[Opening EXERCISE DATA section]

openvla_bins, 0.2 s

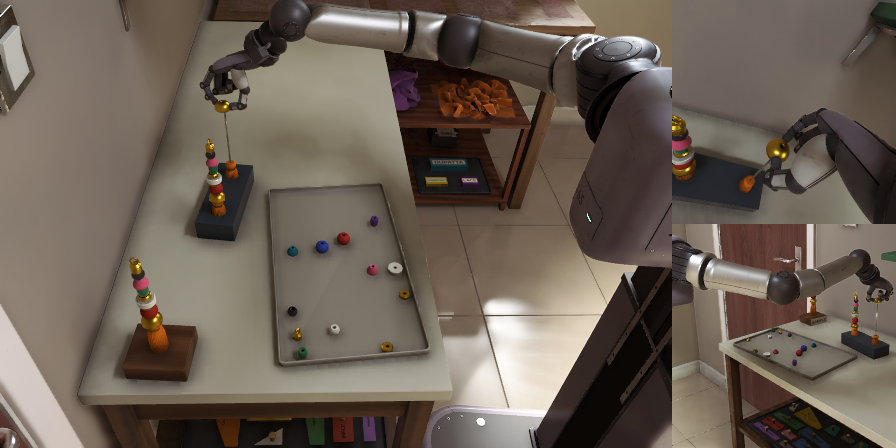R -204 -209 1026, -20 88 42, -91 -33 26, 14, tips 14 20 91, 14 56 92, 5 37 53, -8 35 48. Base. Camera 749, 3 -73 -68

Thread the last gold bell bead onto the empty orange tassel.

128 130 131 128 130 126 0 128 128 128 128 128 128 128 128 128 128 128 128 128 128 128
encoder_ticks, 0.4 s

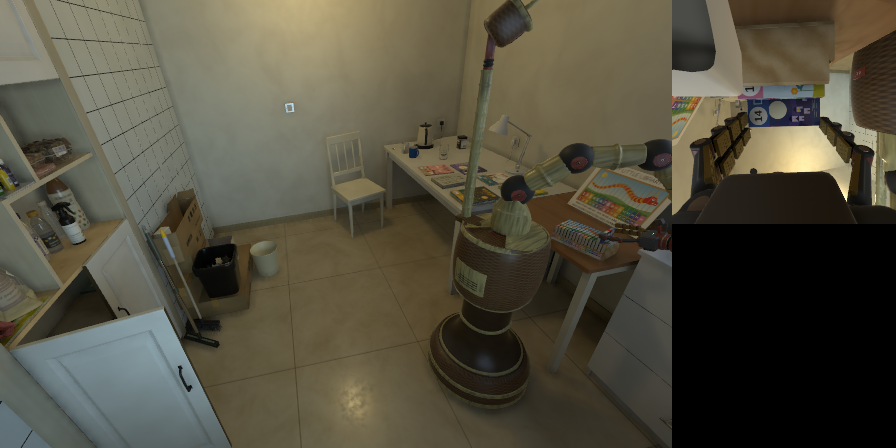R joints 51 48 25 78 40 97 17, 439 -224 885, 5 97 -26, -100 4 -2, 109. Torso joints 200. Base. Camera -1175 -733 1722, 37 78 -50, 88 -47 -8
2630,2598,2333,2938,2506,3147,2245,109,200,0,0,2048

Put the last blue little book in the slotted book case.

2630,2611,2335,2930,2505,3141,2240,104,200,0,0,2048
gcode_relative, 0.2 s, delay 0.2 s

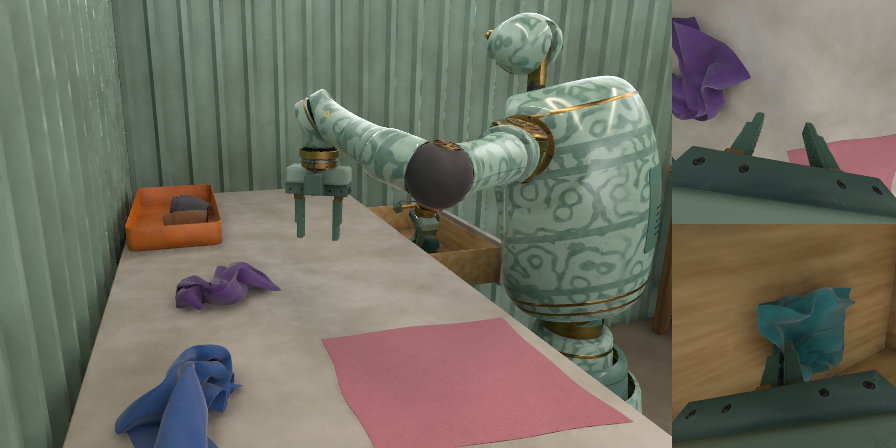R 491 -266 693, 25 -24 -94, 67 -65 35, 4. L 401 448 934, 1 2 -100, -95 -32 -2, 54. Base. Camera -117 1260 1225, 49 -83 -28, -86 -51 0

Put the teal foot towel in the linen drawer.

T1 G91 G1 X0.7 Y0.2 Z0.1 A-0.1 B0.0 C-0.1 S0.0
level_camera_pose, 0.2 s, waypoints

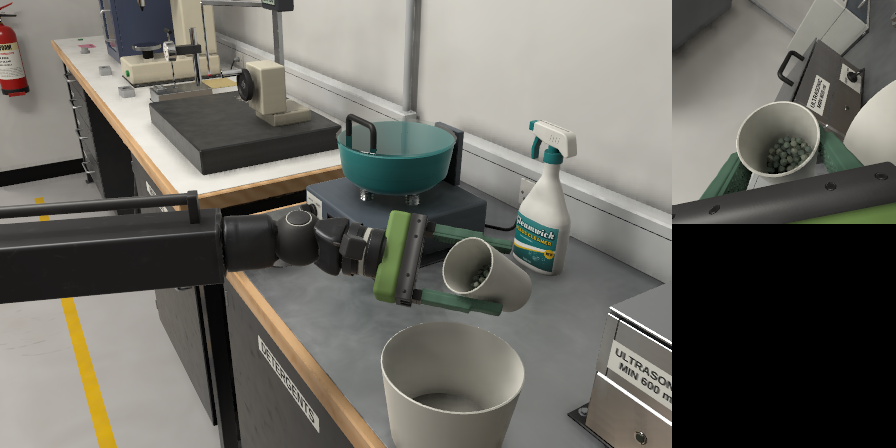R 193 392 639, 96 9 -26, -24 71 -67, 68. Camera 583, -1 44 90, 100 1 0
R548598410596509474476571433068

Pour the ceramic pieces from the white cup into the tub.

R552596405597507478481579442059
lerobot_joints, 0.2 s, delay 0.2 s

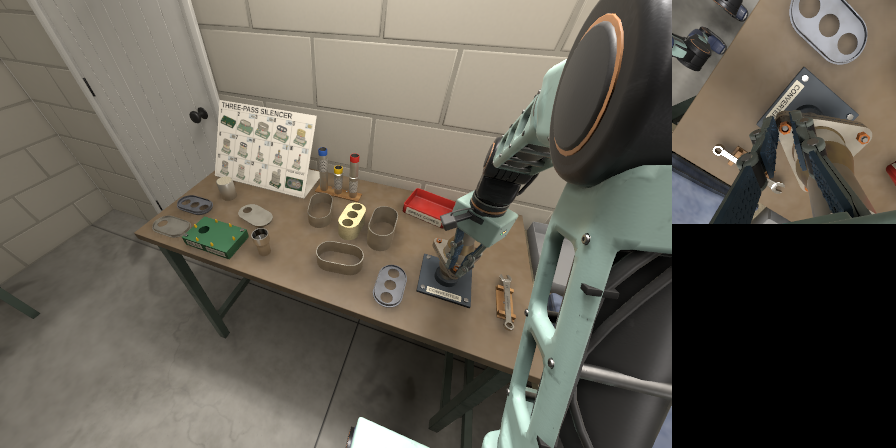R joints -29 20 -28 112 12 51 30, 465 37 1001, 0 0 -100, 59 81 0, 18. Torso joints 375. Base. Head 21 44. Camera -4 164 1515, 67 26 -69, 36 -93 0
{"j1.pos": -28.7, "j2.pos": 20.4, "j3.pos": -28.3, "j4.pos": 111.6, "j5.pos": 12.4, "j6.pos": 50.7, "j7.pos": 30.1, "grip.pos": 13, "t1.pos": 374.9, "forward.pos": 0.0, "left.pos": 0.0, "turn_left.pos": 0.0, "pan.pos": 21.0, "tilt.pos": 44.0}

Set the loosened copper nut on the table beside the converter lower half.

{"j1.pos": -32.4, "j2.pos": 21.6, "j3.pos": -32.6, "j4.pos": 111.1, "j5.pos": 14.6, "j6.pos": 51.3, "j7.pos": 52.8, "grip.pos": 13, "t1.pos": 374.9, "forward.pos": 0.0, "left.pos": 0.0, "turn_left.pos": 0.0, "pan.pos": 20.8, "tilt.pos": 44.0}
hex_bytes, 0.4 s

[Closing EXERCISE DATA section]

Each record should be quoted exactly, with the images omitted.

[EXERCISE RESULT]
openvla_bins, 0.2 s

R -204 -209 1026, -20 88 42, -91 -33 26, 14, tips 14 20 91, 14 56 92, 5 37 53, -8 35 48. Base. Camera 749, 3 -73 -68

Thread the last gold bell bead onto the empty orange tassel.

128 130 131 128 130 126 0 128 128 128 128 128 128 128 128 128 128 128 128 128 128 128
encoder_ticks, 0.4 s

R joints 51 48 25 78 40 97 17, 439 -224 885, 5 97 -26, -100 4 -2, 109. Torso joints 200. Base. Camera -1175 -733 1722, 37 78 -50, 88 -47 -8
2630,2598,2333,2938,2506,3147,2245,109,200,0,0,2048

Put the last blue little book in the slotted book case.

2630,2611,2335,2930,2505,3141,2240,104,200,0,0,2048
gcode_relative, 0.2 s, delay 0.2 s

R 491 -266 693, 25 -24 -94, 67 -65 35, 4. L 401 448 934, 1 2 -100, -95 -32 -2, 54. Base. Camera -117 1260 1225, 49 -83 -28, -86 -51 0

Put the teal foot towel in the linen drawer.

T1 G91 G1 X0.7 Y0.2 Z0.1 A-0.1 B0.0 C-0.1 S0.0
level_camera_pose, 0.2 s, waypoints

R 193 392 639, 96 9 -26, -24 71 -67, 68. Camera 583, -1 44 90, 100 1 0
R548598410596509474476571433068

Pour the ceramic pieces from the white cup into the tub.

R552596405597507478481579442059
lerobot_joints, 0.2 s, delay 0.2 s

R joints -29 20 -28 112 12 51 30, 465 37 1001, 0 0 -100, 59 81 0, 18. Torso joints 375. Base. Head 21 44. Camera -4 164 1515, 67 26 -69, 36 -93 0
{"j1.pos": -28.7, "j2.pos": 20.4, "j3.pos": -28.3, "j4.pos": 111.6, "j5.pos": 12.4, "j6.pos": 50.7, "j7.pos": 30.1, "grip.pos": 13, "t1.pos": 374.9, "forward.pos": 0.0, "left.pos": 0.0, "turn_left.pos": 0.0, "pan.pos": 21.0, "tilt.pos": 44.0}

Set the loosened copper nut on the table beside the converter lower half.

{"j1.pos": -32.4, "j2.pos": 21.6, "j3.pos": -32.6, "j4.pos": 111.1, "j5.pos": 14.6, "j6.pos": 51.3, "j7.pos": 52.8, "grip.pos": 13, "t1.pos": 374.9, "forward.pos": 0.0, "left.pos": 0.0, "turn_left.pos": 0.0, "pan.pos": 20.8, "tilt.pos": 44.0}
hex_bytes, 0.4 s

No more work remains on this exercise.